Menu

Sunday, December 30, 2012

Is pairs trading dead?

Bad news everybody, according to my calculations, ( which I sincerely hope are incorrect) the classical pairs trading is dead. Some people would strongly disagree, but here is what I found:

Let's take a hypothetical strategy that works on a basket of etfs:
['SPY','XLY','XLE','XLF','XLI','XLB','XLK','IWM','QQQ','DIA']
From these etfs 90 unique pairs can be made. Each pair is constructed as a market-neutral spread.

Strategy rules:
On each day, for each pair, calculate z-score based on 25-day standard deviation.
If z-score > threshold, go short, close next day
If z-score < -threshold go long, close next day

To keep it all simple, the calculation is done without any capital management (one can have up to 90 pairs in portfolio on each day) . Transaction costs are not taken into account either.

To put it simply,  this strategy tracks one-day mean reverting nature of market neutral spreads.
Here are the results simulated for several thresholds:


No matter what threshold is used, the strategy is highly profitable in 2008, pretty good throuh 2009 and completely worthless from early 2010.
This is not the first time I came across this change in mean-reverting behavior in etfs.

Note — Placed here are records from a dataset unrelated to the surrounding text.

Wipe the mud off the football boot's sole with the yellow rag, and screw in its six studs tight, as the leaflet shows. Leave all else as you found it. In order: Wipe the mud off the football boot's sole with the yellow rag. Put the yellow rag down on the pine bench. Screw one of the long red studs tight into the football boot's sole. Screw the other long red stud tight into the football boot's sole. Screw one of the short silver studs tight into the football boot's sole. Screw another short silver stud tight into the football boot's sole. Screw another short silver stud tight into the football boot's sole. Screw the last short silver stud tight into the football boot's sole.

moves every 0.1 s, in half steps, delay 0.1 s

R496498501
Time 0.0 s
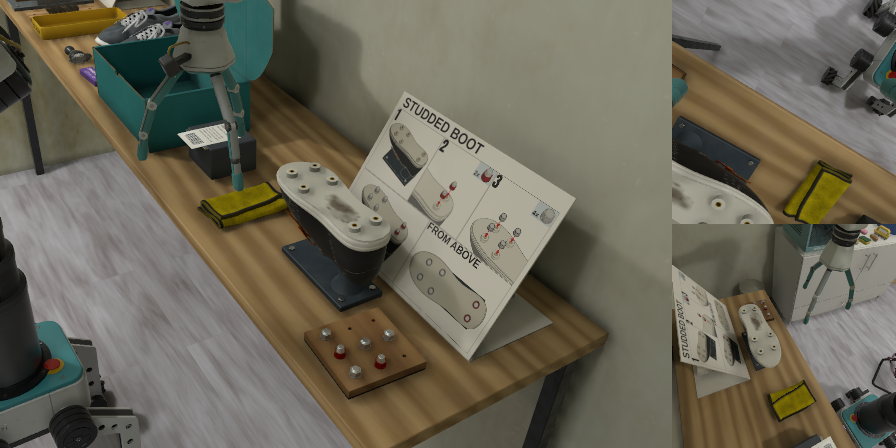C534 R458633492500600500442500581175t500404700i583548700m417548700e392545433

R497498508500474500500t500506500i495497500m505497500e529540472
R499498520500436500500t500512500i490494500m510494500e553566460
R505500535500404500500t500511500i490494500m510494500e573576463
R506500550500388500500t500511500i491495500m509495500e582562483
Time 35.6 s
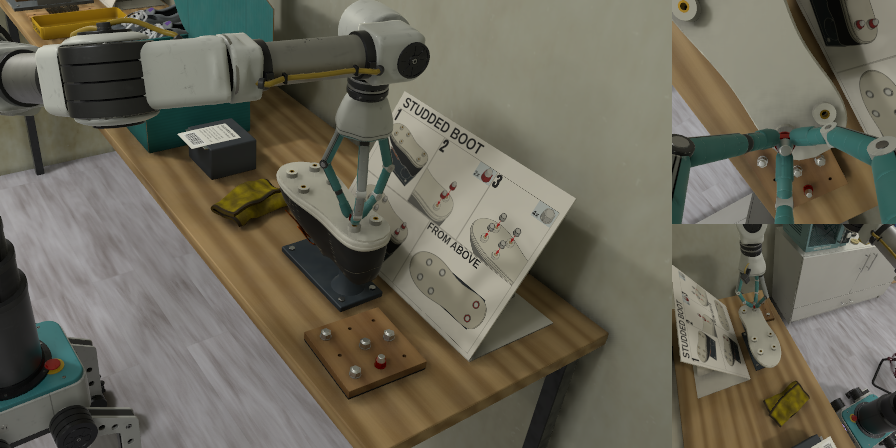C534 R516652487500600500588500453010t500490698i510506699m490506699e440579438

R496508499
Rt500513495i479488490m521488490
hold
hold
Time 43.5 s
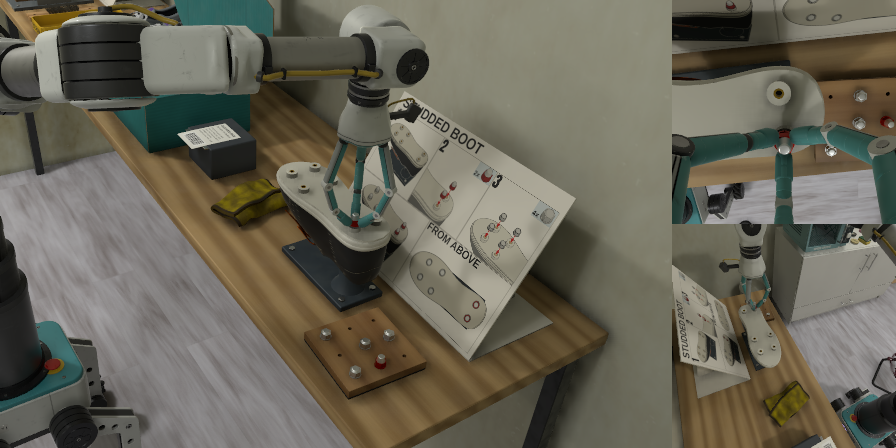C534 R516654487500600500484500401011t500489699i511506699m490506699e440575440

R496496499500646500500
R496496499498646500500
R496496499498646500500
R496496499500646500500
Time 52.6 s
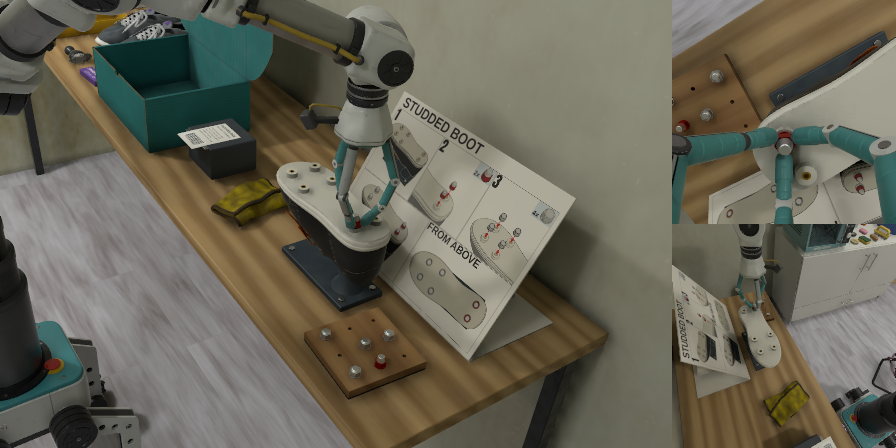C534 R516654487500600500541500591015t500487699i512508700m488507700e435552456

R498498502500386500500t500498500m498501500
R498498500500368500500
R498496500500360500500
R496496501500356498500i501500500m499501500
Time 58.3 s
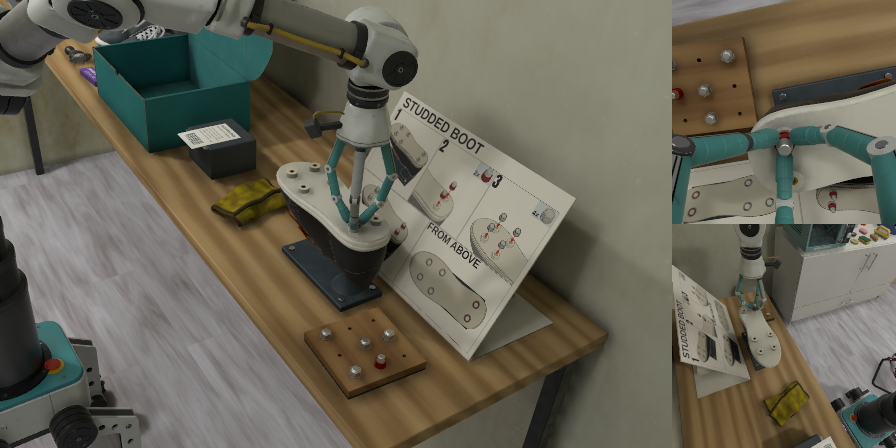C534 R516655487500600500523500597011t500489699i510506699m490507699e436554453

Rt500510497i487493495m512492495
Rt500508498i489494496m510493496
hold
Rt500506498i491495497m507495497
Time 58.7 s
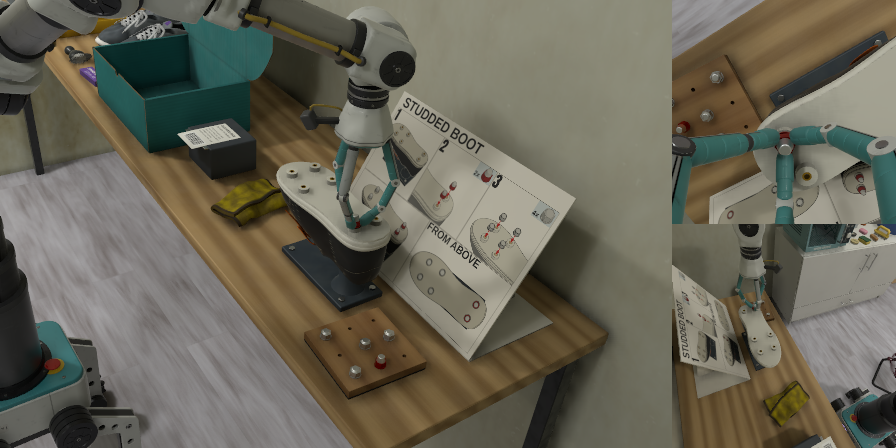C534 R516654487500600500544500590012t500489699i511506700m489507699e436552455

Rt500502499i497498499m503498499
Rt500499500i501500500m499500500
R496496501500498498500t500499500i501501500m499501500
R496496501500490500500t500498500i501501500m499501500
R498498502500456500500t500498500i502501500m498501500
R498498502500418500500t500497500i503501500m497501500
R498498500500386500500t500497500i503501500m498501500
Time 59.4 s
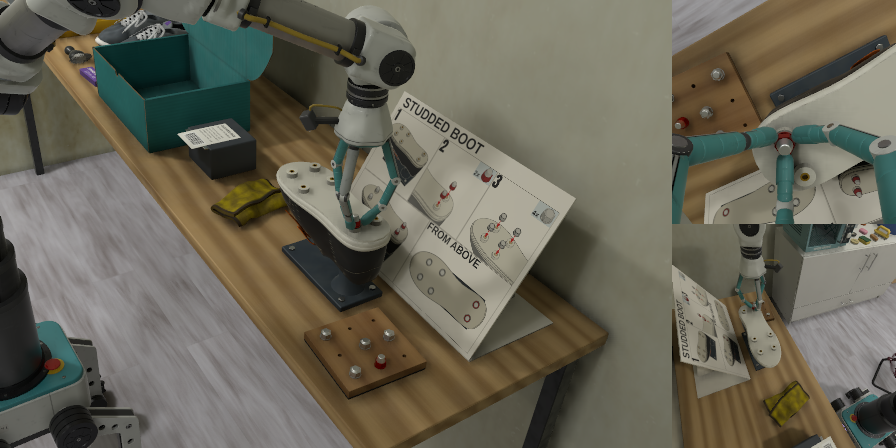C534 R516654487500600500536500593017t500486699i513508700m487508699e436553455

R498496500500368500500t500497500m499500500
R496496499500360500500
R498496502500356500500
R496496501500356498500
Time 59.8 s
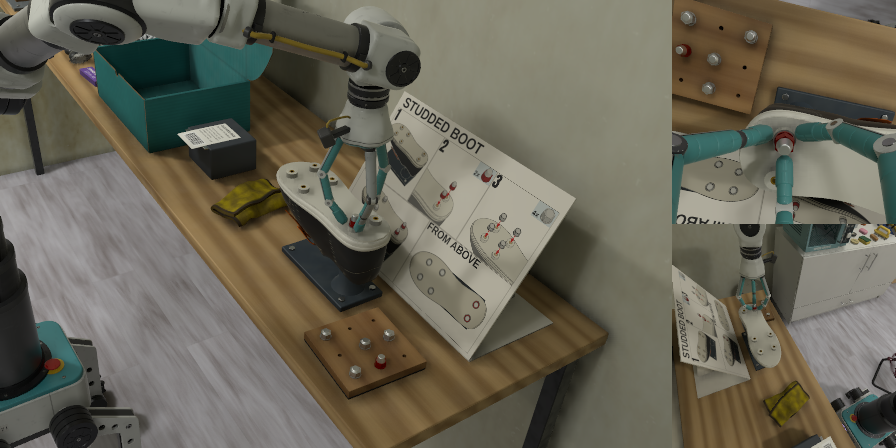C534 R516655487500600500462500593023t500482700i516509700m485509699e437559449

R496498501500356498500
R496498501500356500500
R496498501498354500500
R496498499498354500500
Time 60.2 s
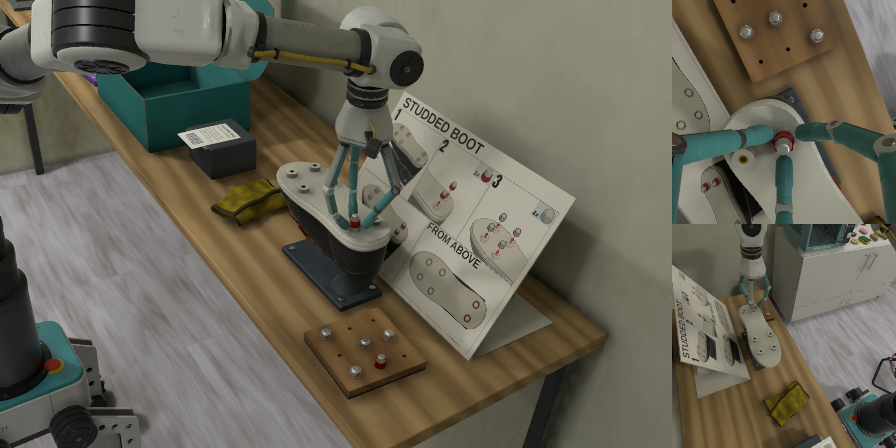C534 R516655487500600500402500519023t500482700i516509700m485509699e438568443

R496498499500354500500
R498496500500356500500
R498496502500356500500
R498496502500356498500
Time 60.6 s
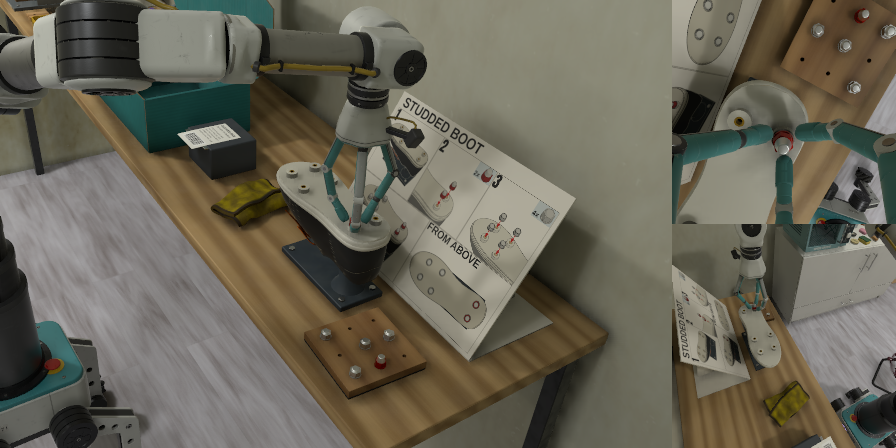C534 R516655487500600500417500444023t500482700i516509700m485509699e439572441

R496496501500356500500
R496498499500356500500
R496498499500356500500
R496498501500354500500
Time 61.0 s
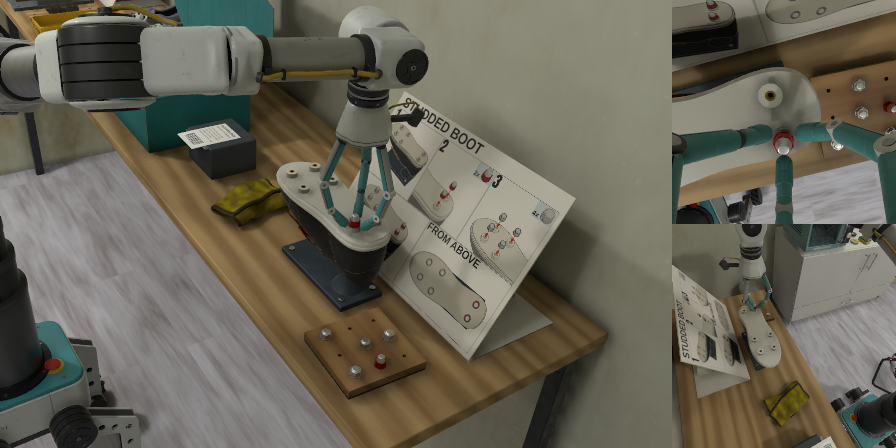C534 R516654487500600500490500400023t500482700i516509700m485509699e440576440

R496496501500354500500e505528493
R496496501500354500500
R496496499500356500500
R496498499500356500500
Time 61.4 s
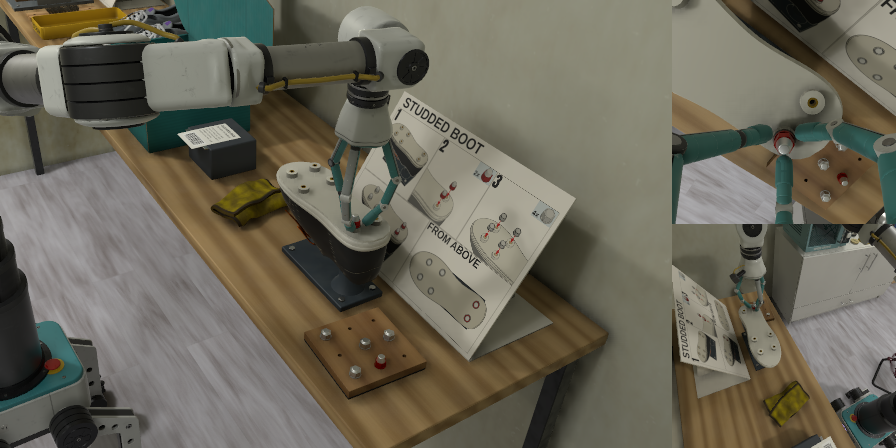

No matter what I've tried, I had no luck in finding a pairs trading strategy that would work on ETFs past 2010. My conclusion is that these types of simple stat-arb models just don't cut it any more.

Pca - how it really works

I suppose that my previous post did not provide insights on how PCA really works. Here is another try at the subject, using a simple pair as an example.
Let's take SPY and IWM, which are highly correlated. If daily returns of IWM are plotted against daily returns of SPY, the relationship is highly linear (see left chart).
Applying PCA on this data gives two principal component vectors, plotted in red (first) and green (second). These two vectors are orhogonal, with the first one pointing in the direction of highest variance. Transformed data is nothing more than the original data projected on the new coordinate axis formed by these two vectors. The transformed data is shown in the right chart. As you can clearly see, all  points are still there, but the dataset is rotated.
The second vector is in this case -0.78 SPY + 0.62 IWM which produces a market-neutral spread.  Of course the same result would be achieved by using the beta of IWM.
The fun thing about PCA is that it is useful in building three- and more legged spreads. The procedure is exactly the same as above, but the transformation is done in a higer dimensional space. 

Monday, December 3, 2012

Using PCA for spread trading

Classical pairs trading usually involves building a pair consisting of two legs, which ideally should be market-neutral or in other words, pair returns should have zero correlation with market returns. The process of building a 'good' pair is pretty standard. A typical way of building a pair (spread) involve choosing two correlated securities and forming a market-neutral pair using stock betas.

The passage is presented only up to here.